It's hard writing a character that you don't like very much, but sometimes necessary. I love the original Ballad of Tam Lin, but I don't like Tam Lin the character much. He's some dude who had to have made some sort of deal with the queen of the fairies to get immortality and supernatural powers. What does he do with his longevity? Cure the plague? Figure out world hunger? No. He hangs around the forest of Carterhaugh, charging women their possessions or their virginity for passing through.
When I started the story, I thought Janet loved him and was a totally badass. Did he really deserve that love? What about the queen of the fae? He was supposed to be her lover, but he was chasing the shiny new all the time. Maybe she wasn't paying a tithe to the devil but really was just sick of his sleaziness?
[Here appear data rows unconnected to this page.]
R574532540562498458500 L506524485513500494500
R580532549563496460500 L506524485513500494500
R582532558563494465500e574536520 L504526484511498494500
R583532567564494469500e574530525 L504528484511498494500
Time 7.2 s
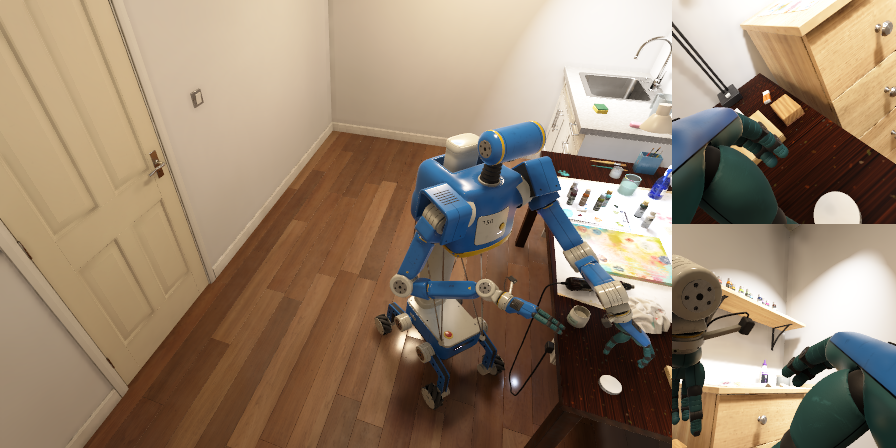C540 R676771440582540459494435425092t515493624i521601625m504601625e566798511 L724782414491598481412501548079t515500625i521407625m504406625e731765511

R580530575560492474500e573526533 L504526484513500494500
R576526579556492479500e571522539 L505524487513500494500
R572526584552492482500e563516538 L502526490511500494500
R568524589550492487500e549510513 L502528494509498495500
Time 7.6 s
With the Tam Lin retelling, I had a larger theme I was working with and wanted to tell it from the perspective of the antihero. A guy who has all this potential and intention for doing something great, but really doesn't. Tom is that seemingly nice guy who is actually self-centered and goes about fulfilling his needs with little regards to the feelings or thoughts of others, especially women. To men like Tom, women are objects of desire, something for his pleasure, but not someone to be loved or cherished, let alone respected. They're worth their maidenhead, so to speak, but not much more. Whereas men are worthy of his love and respect. Figuring out how to convey that without making him an outright asshole was difficult.
So, instead of making him a jerk, I put a mediocre dude with some low-key misogynistic attitudes on a Hero's Journey. I gave Tom plenty of chances to shine, to be better than average, letting it up to the readers to decide whether he actually went through the transformation and change of heart, or if he was exactly the same mediocre dude in the end.